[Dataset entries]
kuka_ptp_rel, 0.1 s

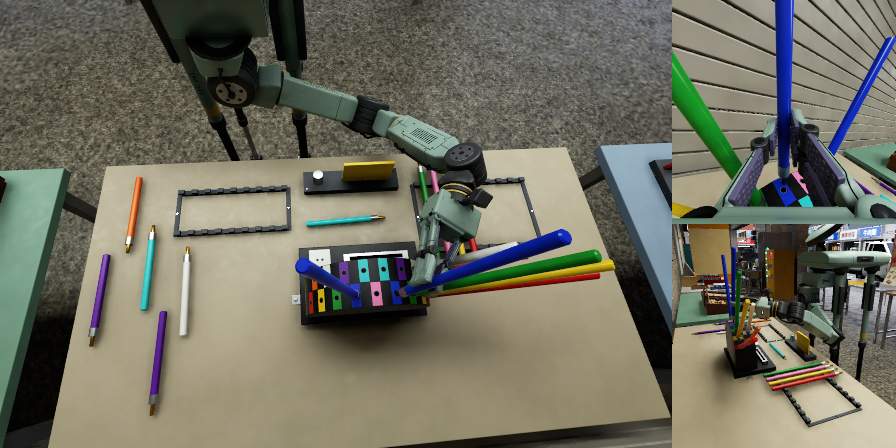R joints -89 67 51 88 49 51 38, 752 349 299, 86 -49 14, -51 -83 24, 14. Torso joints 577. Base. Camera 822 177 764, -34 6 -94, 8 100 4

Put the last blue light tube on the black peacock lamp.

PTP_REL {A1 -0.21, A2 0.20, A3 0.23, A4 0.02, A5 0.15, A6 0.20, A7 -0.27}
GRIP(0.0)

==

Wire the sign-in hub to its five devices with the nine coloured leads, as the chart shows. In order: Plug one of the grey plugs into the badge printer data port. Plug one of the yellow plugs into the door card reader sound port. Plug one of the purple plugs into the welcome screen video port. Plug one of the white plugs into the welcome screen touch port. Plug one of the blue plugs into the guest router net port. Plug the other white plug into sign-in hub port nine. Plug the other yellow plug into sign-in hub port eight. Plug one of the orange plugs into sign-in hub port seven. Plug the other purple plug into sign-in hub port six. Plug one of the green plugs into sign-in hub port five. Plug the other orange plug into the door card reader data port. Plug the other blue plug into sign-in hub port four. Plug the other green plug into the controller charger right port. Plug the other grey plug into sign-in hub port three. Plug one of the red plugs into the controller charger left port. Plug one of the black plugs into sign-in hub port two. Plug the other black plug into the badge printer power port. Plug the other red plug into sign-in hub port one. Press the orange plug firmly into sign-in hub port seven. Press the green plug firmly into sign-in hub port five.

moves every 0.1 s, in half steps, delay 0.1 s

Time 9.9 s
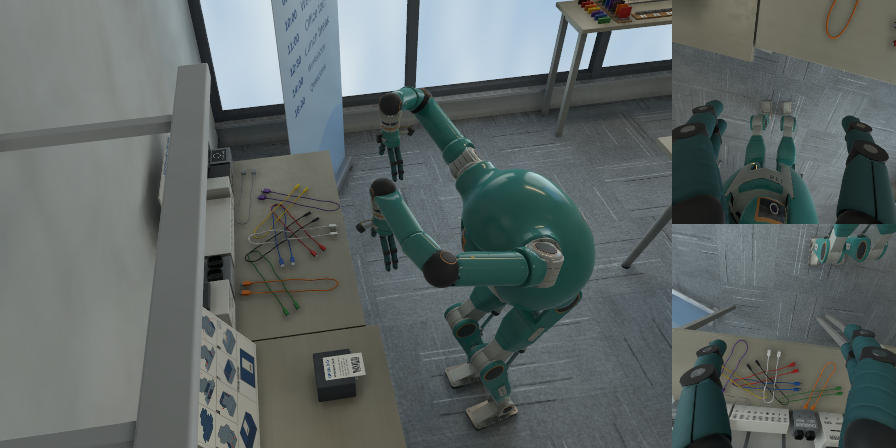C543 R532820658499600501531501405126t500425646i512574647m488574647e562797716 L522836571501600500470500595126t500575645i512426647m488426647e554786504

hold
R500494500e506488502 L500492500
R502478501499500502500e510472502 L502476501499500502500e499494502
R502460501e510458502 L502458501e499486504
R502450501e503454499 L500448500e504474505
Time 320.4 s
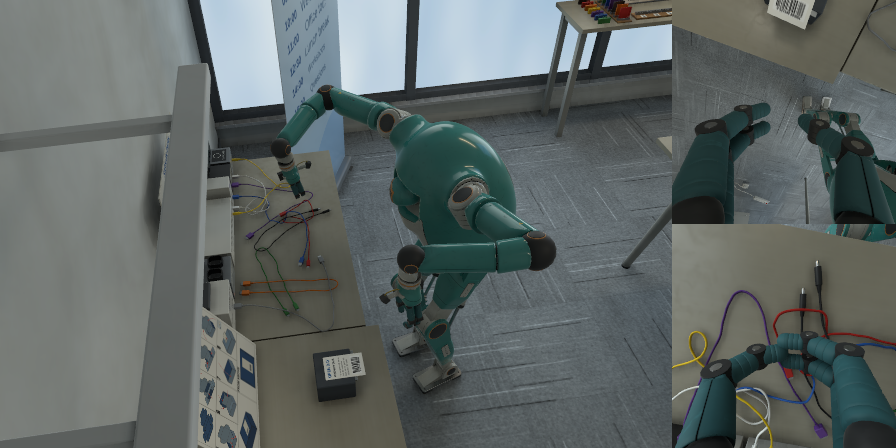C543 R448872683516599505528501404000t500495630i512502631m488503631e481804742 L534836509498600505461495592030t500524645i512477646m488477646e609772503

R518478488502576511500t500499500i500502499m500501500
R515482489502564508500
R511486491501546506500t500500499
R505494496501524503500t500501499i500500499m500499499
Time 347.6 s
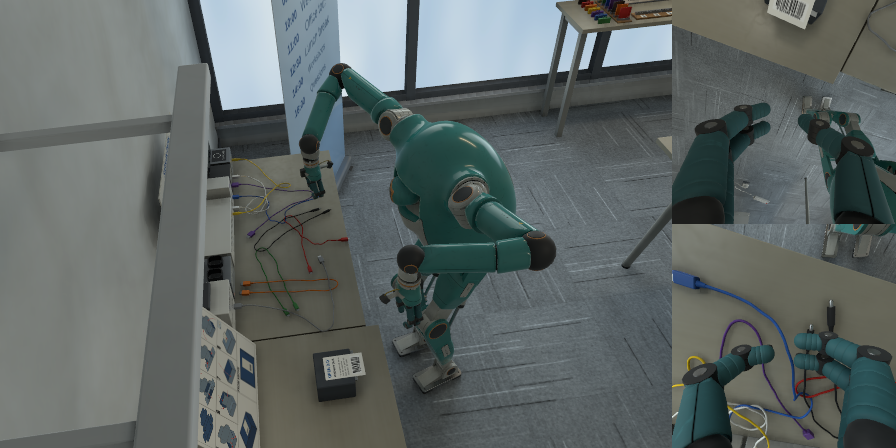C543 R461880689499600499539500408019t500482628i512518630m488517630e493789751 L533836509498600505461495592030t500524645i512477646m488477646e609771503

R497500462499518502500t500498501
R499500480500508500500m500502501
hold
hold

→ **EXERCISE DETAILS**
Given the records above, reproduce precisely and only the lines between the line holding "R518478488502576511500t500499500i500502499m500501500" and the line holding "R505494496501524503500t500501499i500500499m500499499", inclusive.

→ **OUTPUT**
R518478488502576511500t500499500i500502499m500501500
R515482489502564508500
R511486491501546506500t500500499
R505494496501524503500t500501499i500500499m500499499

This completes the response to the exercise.